The team of scientists are from the Medical Research Council Laboratory of Molecular Biology (MRC LMB), and the UK Dementia Research Institute (UK DRI) at the University of Cambridge. They say this promising approach for Alzheimer’s disease could also be applied in future to other brain disorders driven by protein aggregation inside cells, such as:
- motor neuron disease
- Huntington’s disease
- Parkinson’s disease
- Alzheimer’s disease
In two papers, published in Cell and Science, they demonstrated how utilising the unique capabilities of a protein called TRIM21 gives the potential therapies two key advantages.
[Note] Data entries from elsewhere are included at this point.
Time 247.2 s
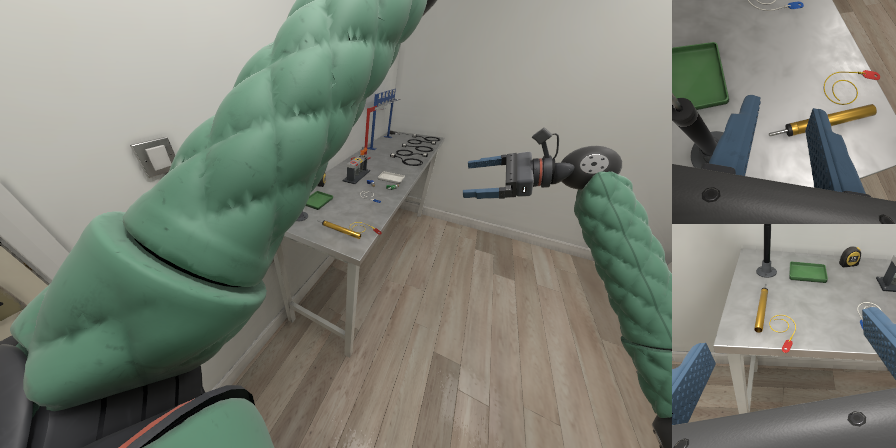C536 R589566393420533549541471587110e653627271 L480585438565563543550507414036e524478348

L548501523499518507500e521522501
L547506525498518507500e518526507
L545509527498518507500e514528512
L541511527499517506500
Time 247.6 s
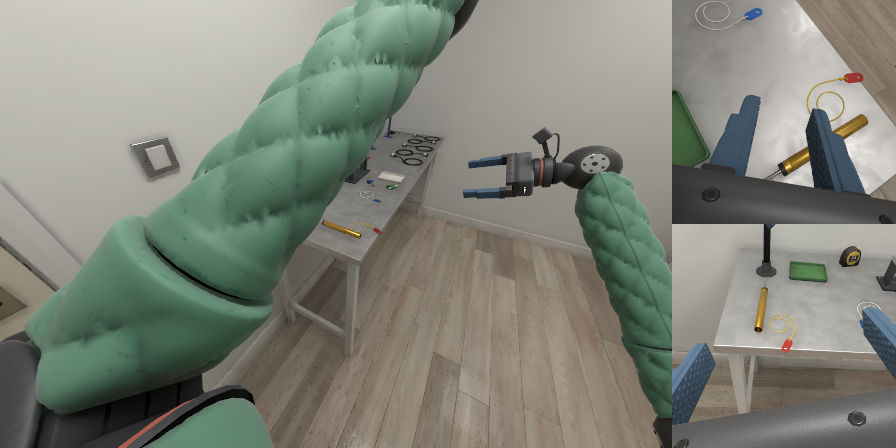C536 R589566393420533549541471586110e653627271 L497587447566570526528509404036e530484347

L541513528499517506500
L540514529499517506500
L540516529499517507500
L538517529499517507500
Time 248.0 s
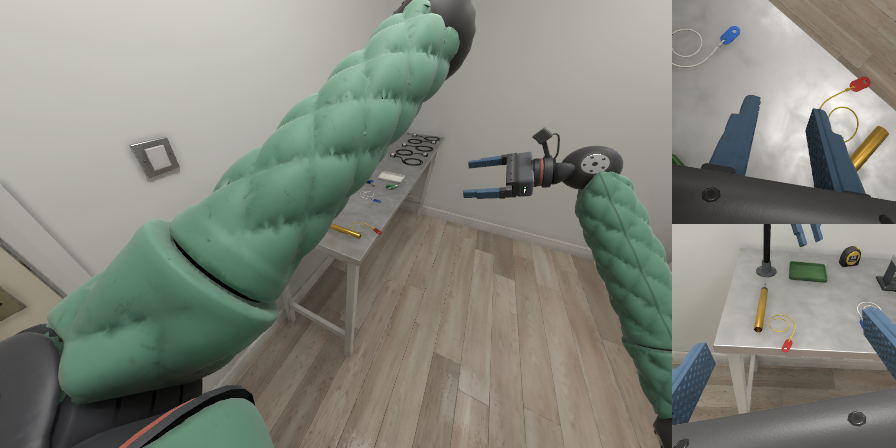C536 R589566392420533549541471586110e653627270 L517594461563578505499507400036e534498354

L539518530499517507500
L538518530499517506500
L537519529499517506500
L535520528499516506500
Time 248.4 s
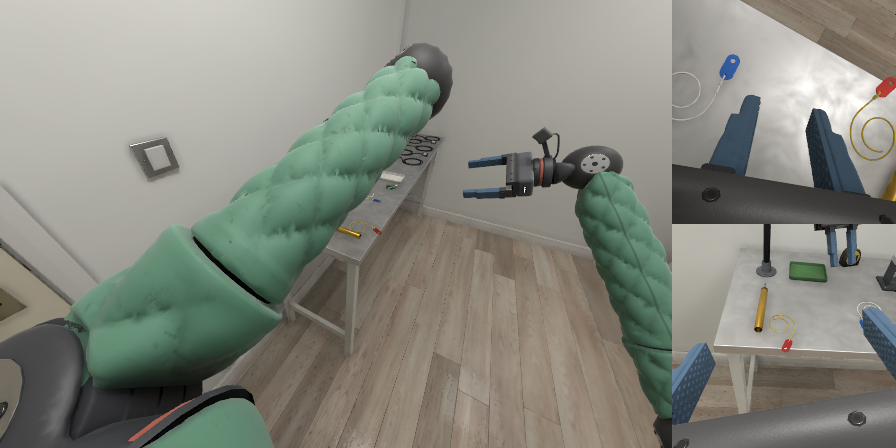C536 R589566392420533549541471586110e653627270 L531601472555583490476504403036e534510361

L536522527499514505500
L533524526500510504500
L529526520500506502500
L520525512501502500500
Firstly, they only destroyed the disease-linked tau aggregates, leaving healthy tau proteins intact. And secondly, the therapies removed already established tau aggregates in mice, not just preventing the formation of new aggregates.
Tau tangles
There are two main proteins that become misfolded and accumulate into aggregates in the brains of people affected by Alzheimer’s disease: tau and amyloid.
Amyloid aggregates form in the spaces between brain cells, where they are being targeted by new antibody therapies, such as lecanemab.
In contrast, tau ‘tangles’ largely form inside nerve cells, although aggregates can spread from cell to cell, which is strongly associated with cognitive decline as the disease progresses.
It is difficult for antibody therapies to access tau inside cells, therefore they do not remove existing tau aggregates inside cells. At best they prevent aggregates from spreading.
Other techniques for targeting tau inside cells, such as anti-sense oligonucleotides (ASOs), have been shown to reduce tau in promising early-stage clinical trials. However, they act on all tau in the brain and therefore also remove ‘healthy’ tau, the long-term side-effects of this are not yet known.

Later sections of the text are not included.